これも欲しい、あれも欲しい——本音をさらけ出すことへの解放感がここにある。建前や綺麗事で覆われた社会で、欲望に正直であることを「SO BAD(最高)」と肯定する。社会風刺の文脈で考えると「絵空事の政治」と「綺麗事はSO BAD」が対になっていることがわかる。綺麗なふりをした嘘より、最悪だと言いながら本音をさらす方がずっとマシだ——という常田大希のリアリズムだ。
サウンドの特徴——King Gnuのミクスチャーロックの進化形
「SO BAD」のサウンドは、King Gnuがフェーズ的に意図して作ったと感じられる質感だ。ヘヴィなギターとエレクトロニックなビートが共存し、転調を繰り返しながら不穏で予測不能な展開をつくる。

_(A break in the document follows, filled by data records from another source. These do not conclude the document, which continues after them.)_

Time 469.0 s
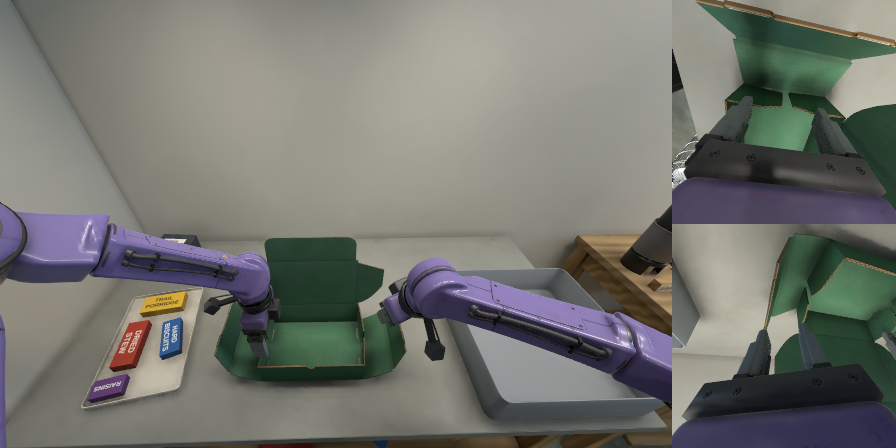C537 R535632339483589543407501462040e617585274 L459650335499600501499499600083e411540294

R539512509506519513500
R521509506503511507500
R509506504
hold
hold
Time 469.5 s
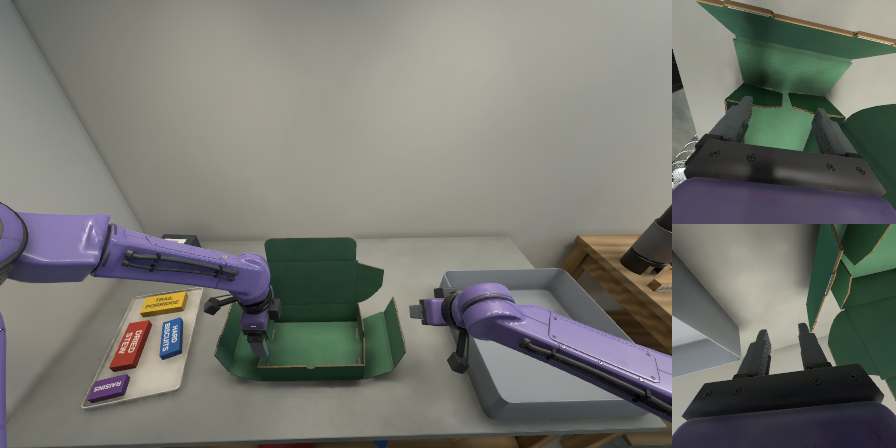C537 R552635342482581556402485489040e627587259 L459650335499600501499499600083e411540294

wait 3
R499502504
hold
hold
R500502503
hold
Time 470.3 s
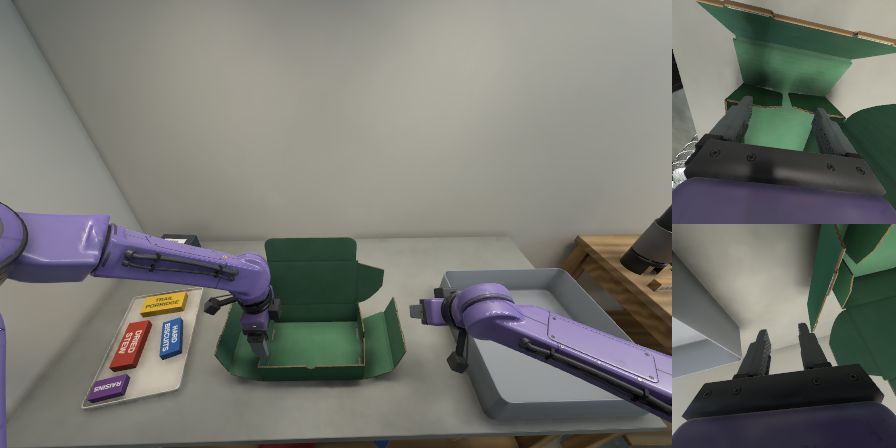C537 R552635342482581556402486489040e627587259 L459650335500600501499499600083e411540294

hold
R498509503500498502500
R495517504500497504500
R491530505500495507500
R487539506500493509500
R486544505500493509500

常田大希の低音ボイスと井口理の透き通ったボーカルの対比が、この曲のカオス感をさらに増幅させている。
ゾンビのイベントテーマとして機能しながら、King Gnuのディスコグラフィーとしても独立した完成度を持つ——「USJの書き下ろし」という制約の中で本気を出した結果として生まれた楽曲だ。

まとめ——「最悪を最高に変える」King Gnu流の人生哲学
「SO BAD」は、単なるハロウィンのパーティチューンではない。「最悪と最高は表裏一体」「欲望に正直であること」「綺麗事より本音」「どんな人生でも劇場として楽しめ」——常田大希が歌詞に詰め込んだメッセージは、ゾンビが踊り狂うUSJの夜を超えて、普遍的な人生観として届いてくる。
最悪な現実も、最高な瞬間も、すべて「この人生劇場」の一幕だ。それを一蓮托生で生き切る覚悟——それがKing Gnu「SO BAD」の核心だ。